A bimodal distribution might indicate that there are two distinct groups
in your data.
For example here's a distribution of heights of individuals at a preschool.
The first peak might be the kids and the second might be the teachers.
A uniformed distribution means there's no apparent trend in the data.
That high and low values of the variable are equally likely to occur.
Here's a distribution of the last digits of a random sample of people's social
security numbers.
As expected, the data show no trend as just as likely to have a social security
number that ends with a zero, as a six or a nine.
7:15
Assessing modality like shape is also
best done by imagining a smooth curve outlining the distribution.
Here is a trick, think of the bars as the histogram as wooden blocks and
imagine dropping a limp spaghetti over them and try to imagine how the limp
spaghetti would fall over and between the wooden blocks.
Peaks that are further from each other will likely result
in differentiable prominent peaks and
peaks that are close to each other like the ones around zero and two may not.
Identifying the number of modes is not an exact science, and
not one that you should dwell on too much.
Usually all you need to do is to determine whether the distribution is uniform
Unimodal or something else.
7:57
We should also note that the chosen bin width of the histogram can
alter the story the histogram is telling.
When the bin width is too wide, we might lose interesting details.
When the bin width is too narrow It might be difficult to get an overall picture of
the distribution.
The ideal bin width depends on the data you're working with.
So you should try playing with it until you're satisfied with the visualization.
8:38
Yet another visualization technique that is especially useful for
highlighting outliers is a box plot.
A box plot also readily displace the median.
The mid point of the distribution, this is the thick line inside the box, and
the interquartile range, the width of the box.
According to this box plot, the median life expectancy is roughly 73 years, and
the middle 50% of countries have average life expectancies between 65 and
77 years old.
In addition, countries with life expectancies that are below 48 years old
are considered to have unusually low life expectancies.
A box plot of the income distribution
shows the same right skewed distribution we've identified before.

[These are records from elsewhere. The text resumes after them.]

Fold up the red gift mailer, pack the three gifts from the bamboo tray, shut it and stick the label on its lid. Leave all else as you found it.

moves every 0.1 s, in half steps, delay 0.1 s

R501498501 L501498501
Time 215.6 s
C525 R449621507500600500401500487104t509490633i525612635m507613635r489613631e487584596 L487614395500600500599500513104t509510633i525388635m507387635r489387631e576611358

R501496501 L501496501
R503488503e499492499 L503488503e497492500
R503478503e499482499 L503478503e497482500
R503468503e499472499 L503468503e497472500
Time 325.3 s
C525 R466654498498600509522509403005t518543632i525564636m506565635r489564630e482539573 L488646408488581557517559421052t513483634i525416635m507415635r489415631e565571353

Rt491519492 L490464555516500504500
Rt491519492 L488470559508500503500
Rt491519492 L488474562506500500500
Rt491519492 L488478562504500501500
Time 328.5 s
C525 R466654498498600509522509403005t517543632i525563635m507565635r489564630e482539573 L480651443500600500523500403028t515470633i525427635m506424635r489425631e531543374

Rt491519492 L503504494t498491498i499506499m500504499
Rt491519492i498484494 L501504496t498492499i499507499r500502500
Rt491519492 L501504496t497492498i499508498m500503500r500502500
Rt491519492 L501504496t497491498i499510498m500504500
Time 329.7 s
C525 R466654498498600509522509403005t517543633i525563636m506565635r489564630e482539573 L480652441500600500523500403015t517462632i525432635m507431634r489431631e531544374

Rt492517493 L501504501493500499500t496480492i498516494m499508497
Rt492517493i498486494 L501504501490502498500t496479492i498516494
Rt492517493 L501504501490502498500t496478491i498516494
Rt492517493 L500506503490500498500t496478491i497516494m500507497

And the outlying countries with unusually high per person income levels stand out
in this visualization as well.
9:28
One way of determining the skewness of a distribution from a box plot
is to imagine what the histogram would look like.
The peak of the distribution will be roughly around the median, and
the tails will extend out to the tails in the box plot.
There's one more visualization method that we will discuss in this video.
An intensity map.
For certain types of data, like the one's we've been working with in this video,
it might be useful to view the spatial distribution.
These displays reveal trends in the data, that many of the others did not.
For example, we can see that both income and
life expectancy are lower in Africa, but higher in North America and Europe.